Баюкая снятый с предохранителя автомат, я устроился на прожаренном солнцем валуне. На удивление мирное путешествие от одного обжитого мира до другого настраивало на умиротворенный лад. Вбитые в подкорку рефлексы дремали, сотни и тысячи мелочей в картинке окружающего пейзажа говорили об отсутствии опасности. Очередной коридор — и дальше группу поведет Японец. Он настроен на гремящий железом вонючий мир Дымокуров намного лучше меня. Там, где я загривком сумею прочувствовать атаку песчаных волков, просочившихся сквозь туман невидимыми тенями, наш милый узкоглазый мастер будет хлопать ушами. Но как только речь заходит о бандах бородатых отморозков, прокопченных до черноты, немногословному Яппи нет замены — успеет увести отряд запутанными тропами еще до того, как прогремит первый выстрел. Там, где для меня одинаковые дряхлые железные столбы вдоль изломанных пыльных коридоров, для него — мир родной, способный предоставить и кров и стол. Вот и верь потом в стереотипы: я мастер дикого оленя в пустыне найти, а сын ненецкого народа — по ржавой шестеренке судьбу предскажет на ближайшие сутки…
— Чисто! — дал отмашку Щепка, мелькнув среди камней.
— Ладно, ребятишки, прогулка закончилась. На раз-два собираемся бодрой кучей и навстречу паровозным гудкам… Двинули…
Пускавший золотые зайчики огромный корабль пыхтел свежепокрашенными трубами и медленно полз над облаками. Если бы не километровая высота и проплывавшие внизу развалины городов — вполне можно представить, что сидишь на раритетном пароходе где-то посреди Миссури и попиваешь чай, слушая вопли чаек за кормой. Или не чаек, никак не выучу название местных птиц, столь же нахальных и горластых, как и наши наглые морские попрошайки. Пусть будут чайки, лишь бы на голову не гадили, а то повадились, заразы, пролетающие мимо корабли метить.
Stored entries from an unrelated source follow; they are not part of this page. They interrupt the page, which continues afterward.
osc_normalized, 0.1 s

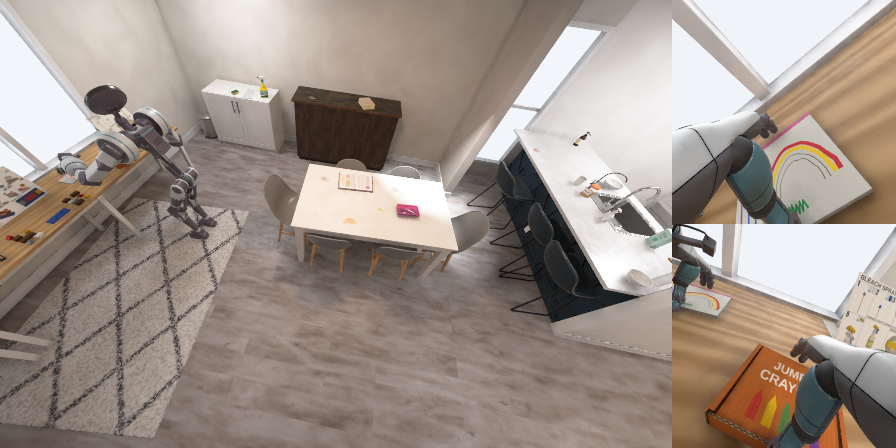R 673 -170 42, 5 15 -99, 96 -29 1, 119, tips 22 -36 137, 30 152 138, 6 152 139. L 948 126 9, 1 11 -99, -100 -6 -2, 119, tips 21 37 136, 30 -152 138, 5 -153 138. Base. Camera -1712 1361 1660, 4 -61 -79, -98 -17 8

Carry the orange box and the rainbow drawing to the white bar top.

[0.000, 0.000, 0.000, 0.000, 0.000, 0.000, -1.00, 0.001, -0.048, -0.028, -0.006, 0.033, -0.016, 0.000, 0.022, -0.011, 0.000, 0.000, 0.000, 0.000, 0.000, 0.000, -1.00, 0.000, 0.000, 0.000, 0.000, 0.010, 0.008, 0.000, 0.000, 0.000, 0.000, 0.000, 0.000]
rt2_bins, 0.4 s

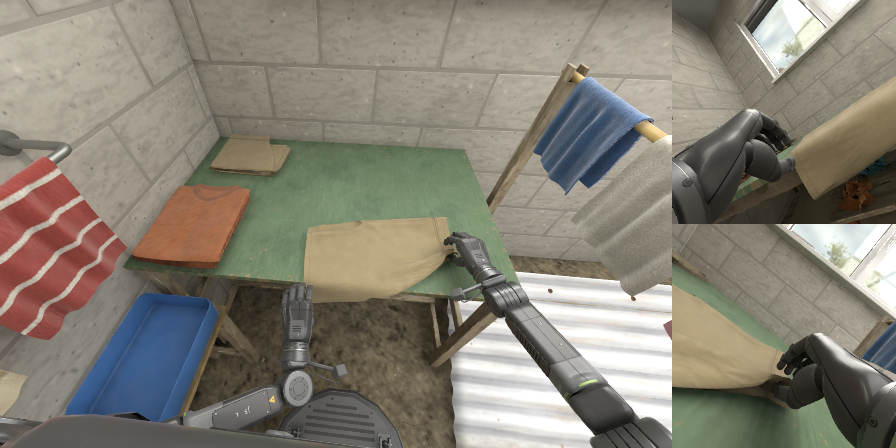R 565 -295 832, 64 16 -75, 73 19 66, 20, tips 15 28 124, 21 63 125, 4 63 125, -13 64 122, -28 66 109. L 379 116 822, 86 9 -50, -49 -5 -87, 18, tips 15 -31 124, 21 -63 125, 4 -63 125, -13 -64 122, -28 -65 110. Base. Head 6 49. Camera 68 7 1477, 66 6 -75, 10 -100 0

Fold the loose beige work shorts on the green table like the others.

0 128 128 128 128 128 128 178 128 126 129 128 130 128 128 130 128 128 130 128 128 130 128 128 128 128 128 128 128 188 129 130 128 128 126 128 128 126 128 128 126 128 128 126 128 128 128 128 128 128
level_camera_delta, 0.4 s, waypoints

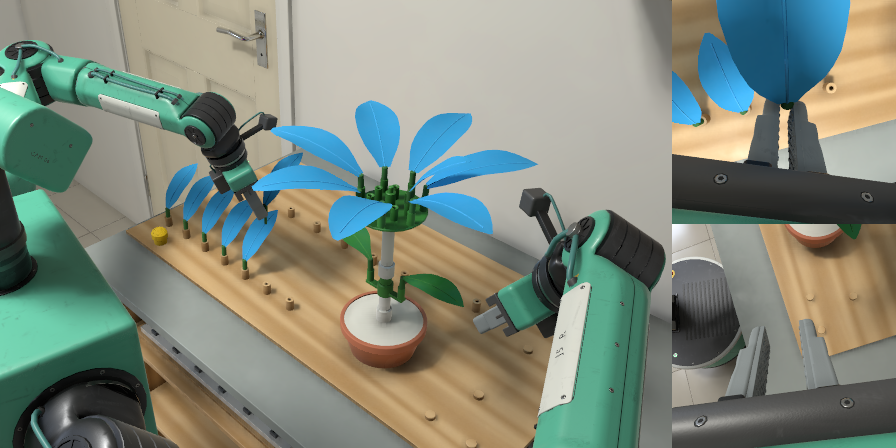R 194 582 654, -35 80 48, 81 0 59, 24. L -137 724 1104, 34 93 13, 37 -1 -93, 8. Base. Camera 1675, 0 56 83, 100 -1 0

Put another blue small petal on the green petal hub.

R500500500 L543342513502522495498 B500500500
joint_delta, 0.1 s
Рыжие косички успели за сегодня мелькнуть сотню раз во всех углах безразмерного великана. Насте было интересно все — и как работают толкательные винты, двигая громаду вперед, и как плюется паром судовая машина, и как сияют хрустальные сферы древних машин, наследия давно сгнивших цивилизаций. Сколько тысячелетий прошло, а когда-то всеобщая антигравитационная сеть местами все еще работает, позволяя новым бородатым хозяевам ползать над облаками, отмывая периодически палубу от навалившихся птичьих удобрений… Чтоб их, зараз, хоть и не выходи на улицу из застекленного ресторана.
Прикрыв рукой бокал с недопитым пивом, я ретировался обратно в душное помещение, спасаясь от нахальных крылатых бестий. Не позволю им испортить столь хорошо начавшийся день. И пусть за билеты и крохотную каюту пришлось выложить приличную сумму, но мы зато впервые нормально отмылись после стольких дней бродяжничества, неплохо поели и теперь наслаждались дорогой. Тишина, спокойствие, дрыхнувшие без задних ног компаньоны и настырная девчонка, донимавшая вопросами невозмутимого до безобразия Японца. Ну, пусть ходят, пусть во все дырки нос суют. Было бы опасно, я бы давно по условленному сигналу забаррикадировался в каюте и отбивался от эфемерных агрессоров. А так — пиво поверх сытного обеда, не жаркое солнышко и приближающийся порт, откуда мы ближайшим паровозом поедем дальше. Все ближе и ближе к грандиозной свалке жестянщиков, на которой валяются обломки всего индустриального мусора сотен миров: начиная от древних колесных пароходов и заканчивая малопонятными огрызками спаленных дотла звездолетов. Там, в собранной из бронеплит хибаре живет пара вечно пьяных оболтусов. И там мы купин столь нужное Насте лекарство. Потому как ну очень не хочется остаться с пустыми руками и сбивать ноги дальше. Хибара, два алкоголика с противоядием, схрон давно сгинувшего Типтопыча и тихая спокойная дорога домой…
Закончив заклинать злодейку-удачу, я допил пиво и медленно пошел в каюту. Далеко впереди мигнул яркими огнями бакен, значит нам осталось меньше часа до пропахших дымом причалов Гамма — крупного местного города, вобравшего в себя людей со всей округе, опутанного паутиной железнодорожных путей и окутанного клубами дыма от многочисленных заводов. Место нашей пересадки.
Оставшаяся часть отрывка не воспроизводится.